Thursday, December 2, 2010

Milking

I don't know who is more patient, Josh or Aster. Aster is the cow that i have been trying to learn to milk. My right hand does okay but the left is weak and pitiful. Practice makes you better, but how much practice it takes is a different story. We weed in greenhouse 1 and 2. They are both have salad mix in them. Weeds are meticulously removed and escorted down the hill to the happy chickens. A few broccoli plants that were gleaned all summer in greenhouse 2 have stalks as thick as my wrists. Pulling them up from the oh, so sandy soil, they are delivered to the chickens, cows and Charlotte.
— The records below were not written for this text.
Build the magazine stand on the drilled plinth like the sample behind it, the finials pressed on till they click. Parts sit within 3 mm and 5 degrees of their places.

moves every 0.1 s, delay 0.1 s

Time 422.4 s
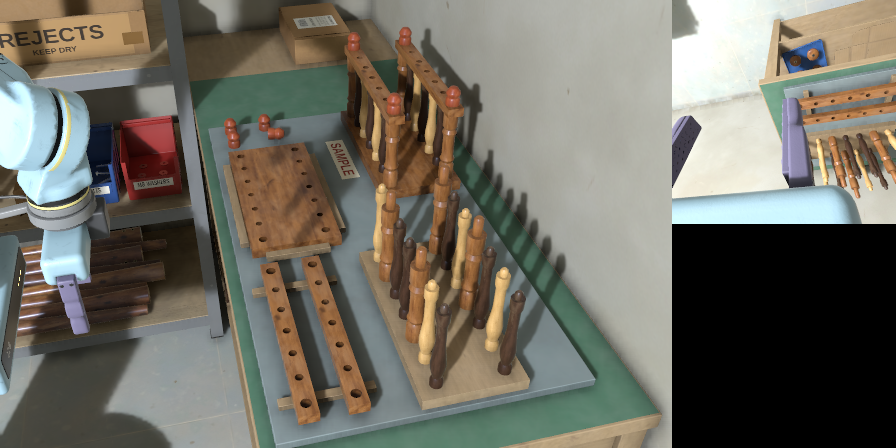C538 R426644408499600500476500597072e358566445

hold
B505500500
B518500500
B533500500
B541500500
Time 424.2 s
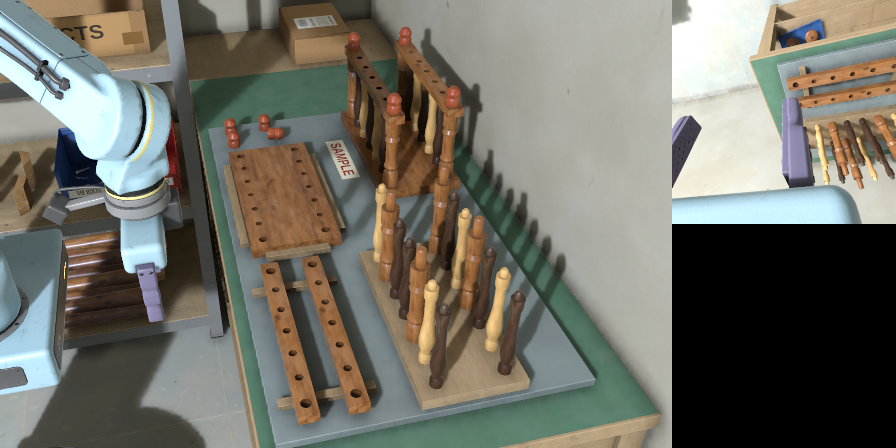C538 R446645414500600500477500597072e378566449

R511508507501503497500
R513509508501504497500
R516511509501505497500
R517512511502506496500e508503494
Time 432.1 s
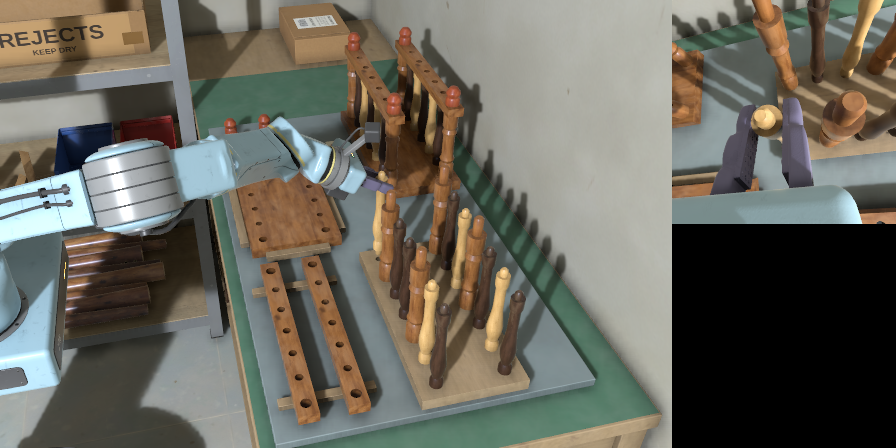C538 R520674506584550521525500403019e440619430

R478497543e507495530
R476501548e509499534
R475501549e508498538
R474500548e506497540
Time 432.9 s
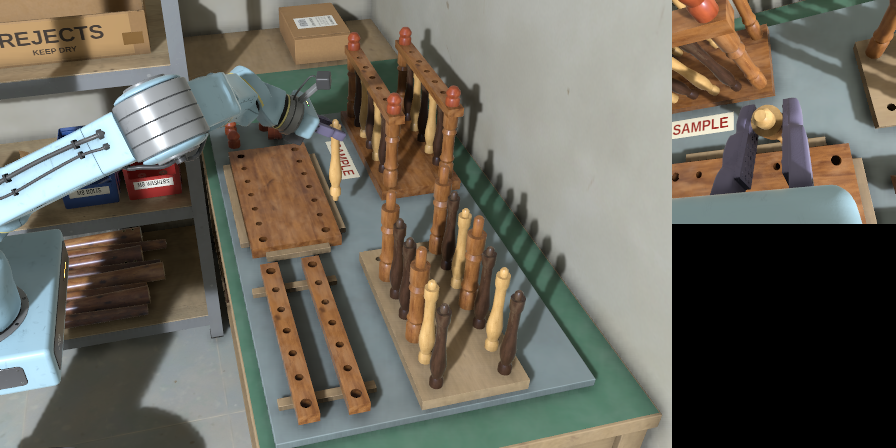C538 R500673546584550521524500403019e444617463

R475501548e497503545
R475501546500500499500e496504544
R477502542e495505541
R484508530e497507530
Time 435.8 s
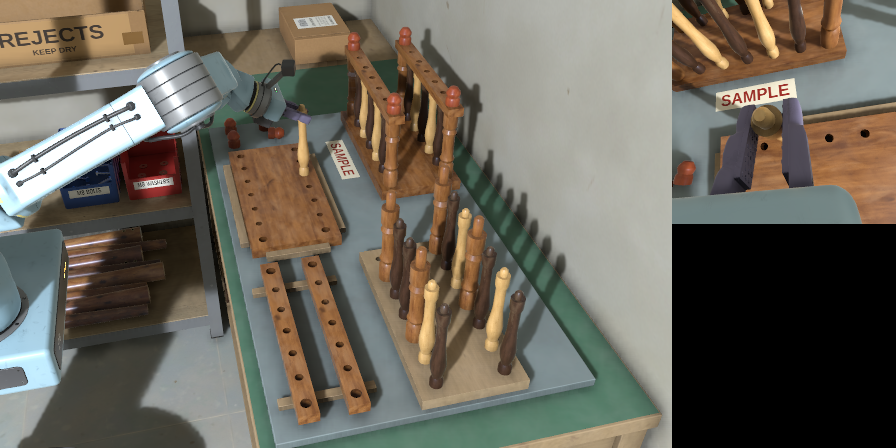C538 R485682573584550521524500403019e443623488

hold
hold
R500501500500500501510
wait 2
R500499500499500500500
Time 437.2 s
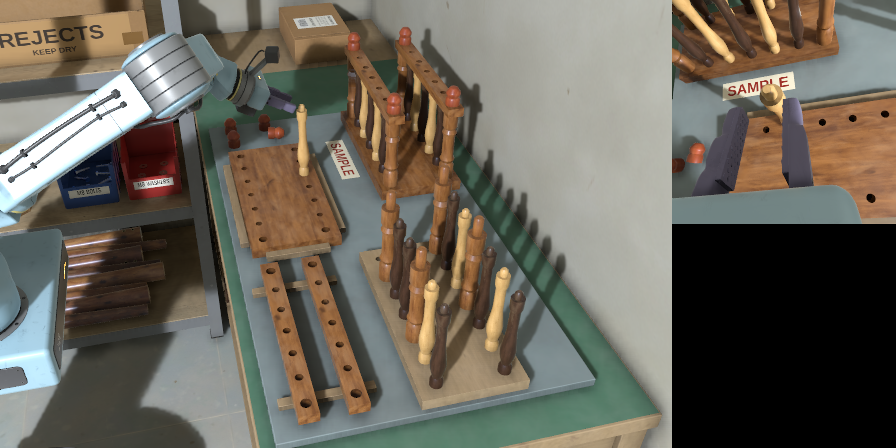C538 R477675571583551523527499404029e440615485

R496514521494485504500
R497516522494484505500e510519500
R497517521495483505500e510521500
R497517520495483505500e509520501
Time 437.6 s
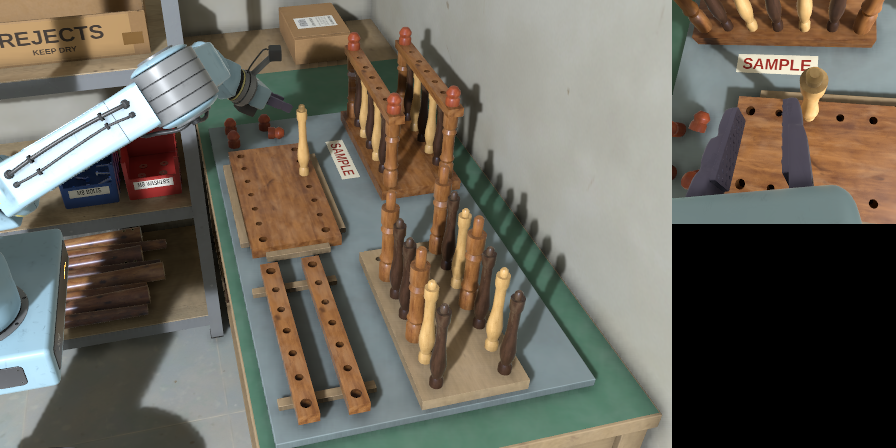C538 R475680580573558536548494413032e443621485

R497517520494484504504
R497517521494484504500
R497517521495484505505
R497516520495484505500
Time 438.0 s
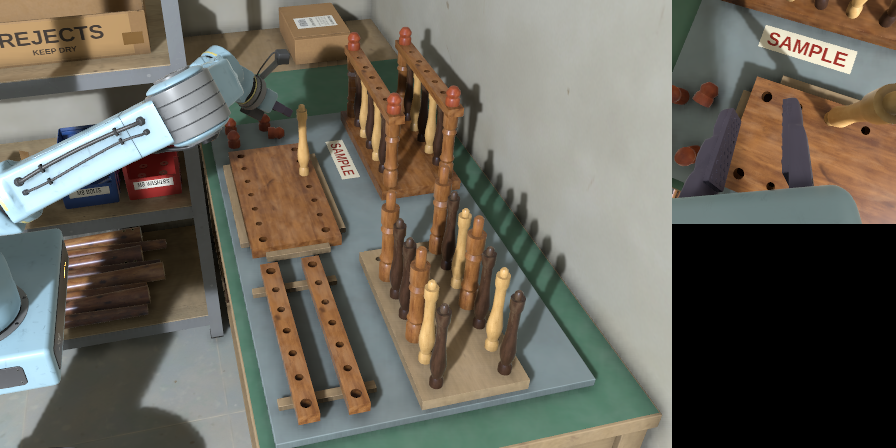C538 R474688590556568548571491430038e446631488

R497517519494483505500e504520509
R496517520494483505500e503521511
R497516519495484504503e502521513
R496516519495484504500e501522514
It is fun to see a very, large pig so excited about an ancient tree of broccoli. After lunch, we move the two chicken coups. They are open on the bottom and slide across the ground on skids. A tractor is used to pull them and Josh goes inside the coup to make sure all the hens understand that they are to move with the coup. The electric mesh fence is collected up and reinstalled. Water and feed barrels put back in place and the chickens are let out to graze on a fresh field.
Day light disappears quickly and it is time to get the evening chores done before there is not any light left; milking Aster, (I opt for mucking the stalls to give every one a break.) collecting and washing the eggs, feeding the pigs, adding wood to the furnace to heat the greenhouses and straining the milk and putting it in half gallon mason jars.